Kunden als Spekulanten?
Georg Erkinger zum Thema Energiepreise
„Aufgrund der nach wie vor schwierigen Situation am Energiemarkt müssen wir unser Produktangebot bei Pull umstellen. Statt des bisherigen Fixpreis-Tarifes bieten wir Ihnen zukünftig einen Tarif an, welcher an die aktuelle Marktpreisentwicklung gekoppelt ist. Das heißt für Sie als Kundin bzw. Kunde, dass Sie immer den Börsenpreis (= tatsächlicher Marktpreis) für Ihren Verbrauch, inkl. einer geringen Handlingfee (= Abwicklungsgebühr) und den Grundpreis bezahlen. Sinken die Energiepreise an der Börse profitieren Sie natürlich unmittelbar davon.“
Und weiter war in der Mail der Stadtwerke Klagenfurt, welche die Marke Pull vertreiben, zu lesen: „Bei Annahme des neuen Tarifes und basierend auf der aktuellen Marktpreissituation und Ihres bisherigen Verbrauchs verändert sich Ihr monatlicher Teilzahlungsbetrag voraussichtlich ab 1. November 2022 von 48 auf 463 Euro im Monat brutto.“
Früher kam der Strom aus der Steckdose, heute kommt er von der Börse: Der monatliche Arbeitspreis sollte zukünftig aus den Summen aus einem stündlichem Spotpreis multipliziert mit dem Verbrauch je Stunde bezogen auf das Standardlastprofil (SLP) H0 (Haushalte) dividiert durch die Summen aus Verbrauch im Monat von SLP H0 sein. Und da die Stadtwerke Klagenfurt das Ganze nicht aus reiner Nächstenliebe machen, käme dazu noch eine Handlingfee. Einfacher ausgedrückt monatlich 463 statt wie bisher 48 Euro für Strom.

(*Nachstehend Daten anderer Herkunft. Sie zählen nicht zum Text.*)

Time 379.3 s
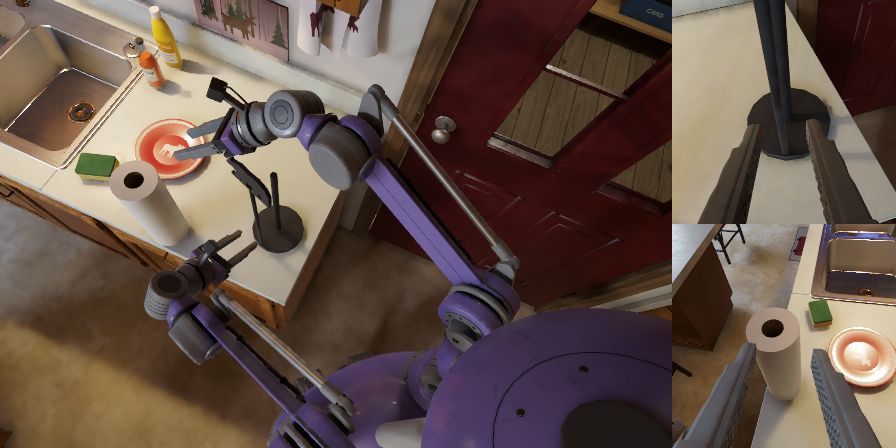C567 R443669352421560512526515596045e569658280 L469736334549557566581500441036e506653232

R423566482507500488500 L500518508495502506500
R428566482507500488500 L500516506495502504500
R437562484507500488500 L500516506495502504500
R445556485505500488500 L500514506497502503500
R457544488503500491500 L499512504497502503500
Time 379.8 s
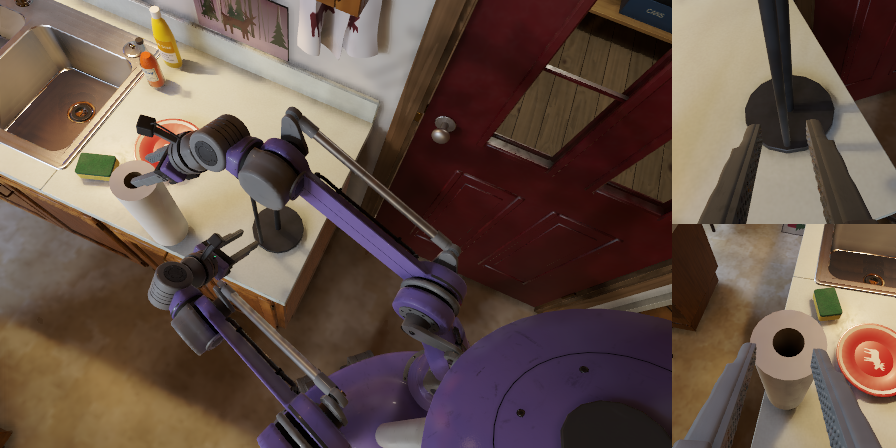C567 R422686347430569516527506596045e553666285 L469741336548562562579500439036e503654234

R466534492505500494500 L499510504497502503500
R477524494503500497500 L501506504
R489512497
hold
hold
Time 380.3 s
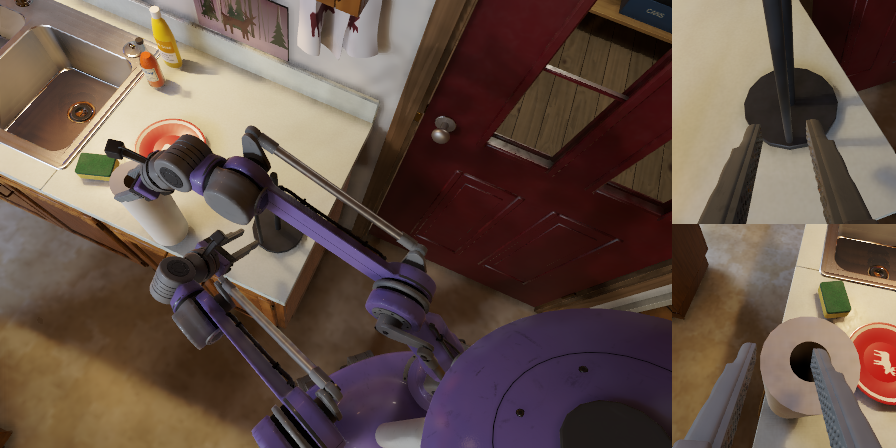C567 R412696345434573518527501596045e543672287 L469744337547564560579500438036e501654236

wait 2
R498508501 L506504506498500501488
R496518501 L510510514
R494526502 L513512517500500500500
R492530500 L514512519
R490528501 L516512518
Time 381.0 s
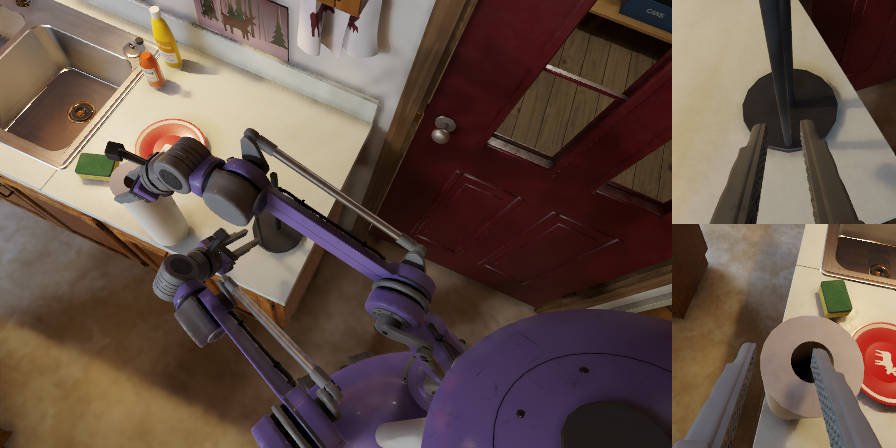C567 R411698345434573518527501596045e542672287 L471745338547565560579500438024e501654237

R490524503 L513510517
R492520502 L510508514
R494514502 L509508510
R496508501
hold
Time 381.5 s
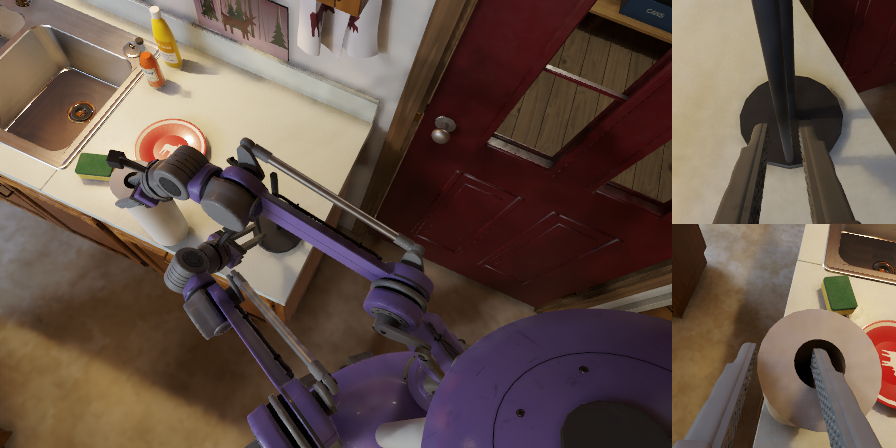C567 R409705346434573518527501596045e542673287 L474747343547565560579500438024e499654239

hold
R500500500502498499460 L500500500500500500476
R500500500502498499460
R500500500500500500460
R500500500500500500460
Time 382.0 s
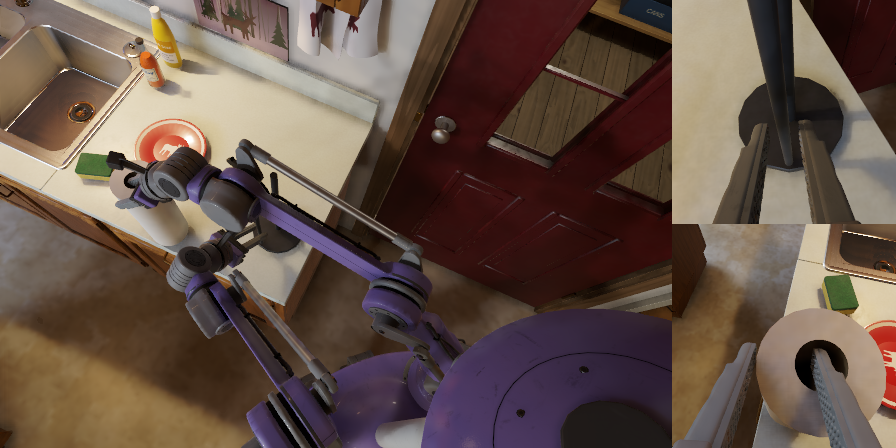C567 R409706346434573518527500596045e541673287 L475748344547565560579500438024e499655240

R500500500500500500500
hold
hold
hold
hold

Mit Massenkündigungen versuchen einzelne Stromlieferanten günstige Bestandskundentarife aufzulösen und bieten den Gekündigten einen neuen Tarif mit exorbitant gestiegenen Kosten an. Vielfach sind diese Tarife an die Preisschwankungen an einer Strombörse gebunden. Die komplexen Formeln variieren dabei von Anbieter zu Anbieter.
Recht auf Grundversorgung
Wer nicht abgezockt werden will, kann sich über das Recht auf Grundversorgung wehren. Ursprünglich für Menschen in Zahlungsschwierigkeiten gedacht und kaum genutzt, bietet dieses Instrument unabhängig von der finanziellen Situation der Betroffenen einen Ansatzpunkt, um günstiger Strom zu beziehen.

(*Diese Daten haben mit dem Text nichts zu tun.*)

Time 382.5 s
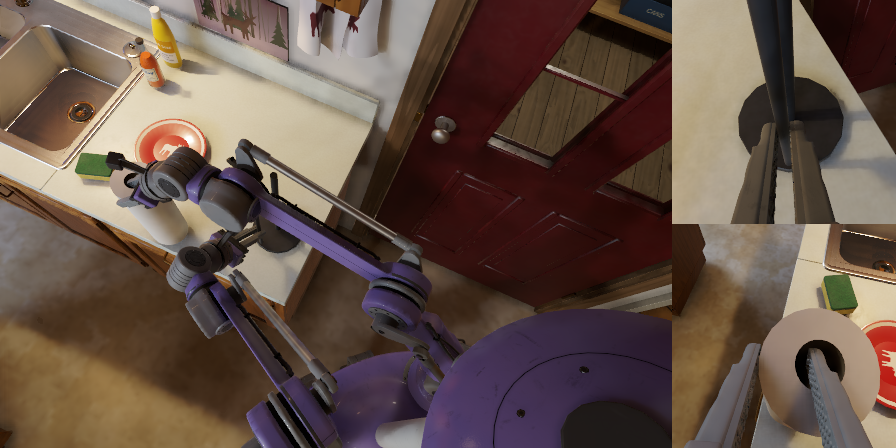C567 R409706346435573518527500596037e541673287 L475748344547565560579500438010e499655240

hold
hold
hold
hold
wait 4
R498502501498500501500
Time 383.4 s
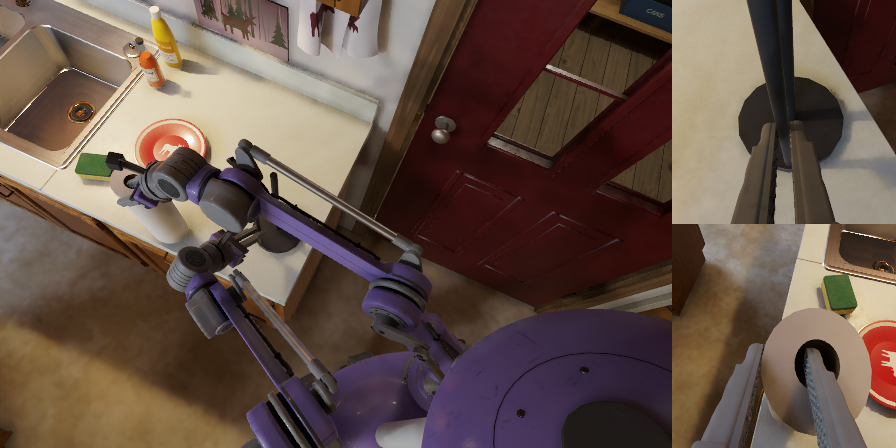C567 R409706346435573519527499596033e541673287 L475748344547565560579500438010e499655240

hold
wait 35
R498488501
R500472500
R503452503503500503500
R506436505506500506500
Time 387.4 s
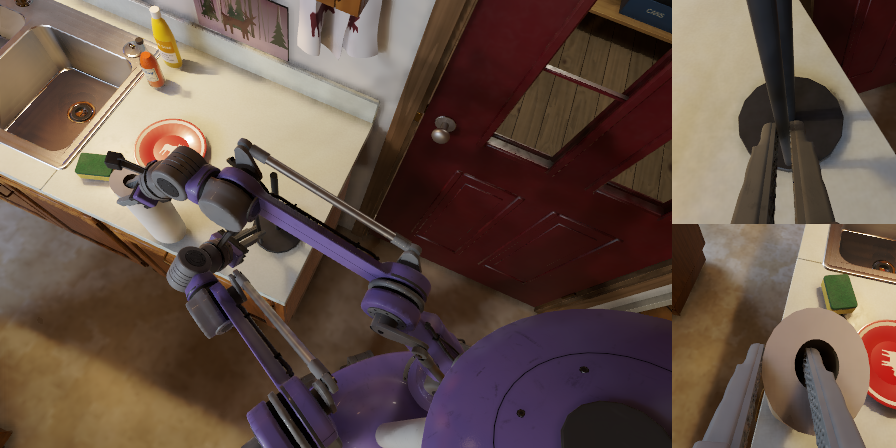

Dazu reicht ein formloses Schreiben, ein Musterbrief kann von E-Control heruntergeladen werden. Laut Elektrizitätswirtschafts- und -organisationsgesetz darf der Grundversorgungstarif nicht höher sein als jener Tarif, zu dem die größte Anzahl der Kunden eines Anbieters versorgt wird. Die Preisersparnis ergibt sich also aus der Differenz zwischen Neu- und wesentlich günstigeren Bestandskundentarifen. Das Gaswirtschaftsgesetz hat eine vergleichbare Regelung.
Versorger behindern Grundversorgung
Ausgewählt werden kann jeder Lieferant, der im jeweiligen Netzgebiet aktiv ist. Dabei sind die Grundversorgungstarife aber stark unterschiedlich. Grundversorgungstarife scheinen nicht im Vergleichsrechner von E-Control auf und werden meist nur sehr versteckt auf den Websites der Energielieferanten veröffentlicht. Mittlerweile werden auch immer mehr Fälle bekannt, in denen Anbieter versuchen das Recht auf Grundversorgung zu beschneiden.
Der GLB hat daher in der steirischen AK-Vollversammlung eine verbesserte Veröffentlichungspflicht und scharfe Sanktionen für Unternehmen, die ihren Verpflichtungen nicht nachkommen, stark gemacht.